Portions of this research have been published in a CrossCurrents special issue on “Religion, Political Democracy, and the Specters of Race” (2019), edited by James Logan.

refusing to vanish

This project explores gender, faith, and justice in a time of AIDS through the witnesses of two HIV-positive Muslim women: Faghmeda Miller from Cape Town, South Africa and Waheedah Shabazz-El from Philadelphia, USA. Both women were diagnosed at dire moments in the AIDS epidemics in their countries, and both have gone on to transform their personal struggles for treatment, care, and support into public lives of meaning for thousands. As such, Waheedah’s and Faghmeda’s lives and work not only shed light on the complexities of resistance in the midst of extremis; their stories also illuminate the complex interplay between HIV vulnerability and forced removal, between Muslim women’s leadership and traditional religious authority, between public figures and private selves.
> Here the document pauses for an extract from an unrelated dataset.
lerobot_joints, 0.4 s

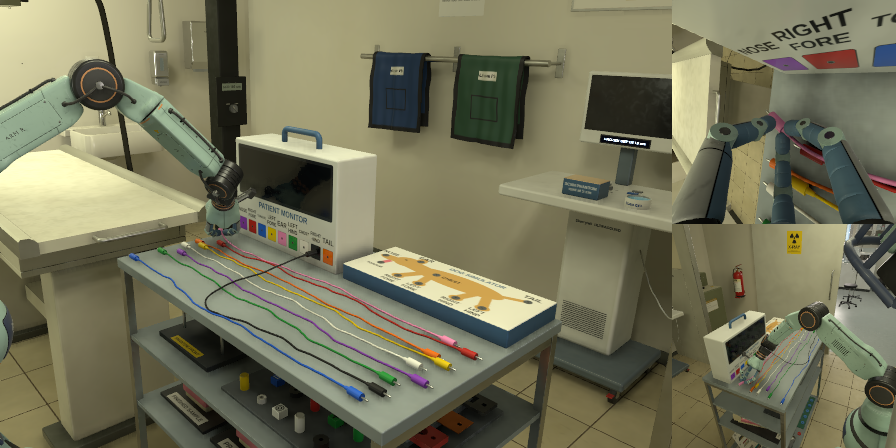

A preview, “Refusing to Vanish: Muslim Women’s AIDS Activism,” was published by The Revealer for World AIDS Day 2017. Foundational research for this monograph was included in Islam and AIDS: Beyond Scorn, Pity and Justice (Oneworld Press, 2009).

past projects

the war on drugs is a war on relationships

This project examined the community-level systemic dislocation caused by mass incarceration, its historic and contemporary intersections with the domestic AIDS epidemic, and the citizen movements to address these twin epidemics. As a grounded ethnography of borders, vulnerability and social death, this research took a community of HIV-positive formerly imprisoned activists in Philadelphia as its guides, moving with them as they worked to repair the tenuous threads of communities neighborhood by neighborhood. Its interdisciplinary conclusions engaged and spoke back to the fields of public health, critical prison studies, and gender studies.

A peer-reviewed article-length piece was published as part of Beyond Walls and Cages: Prisons, Borders, and Global Cages (University of Georgia Press, 2012).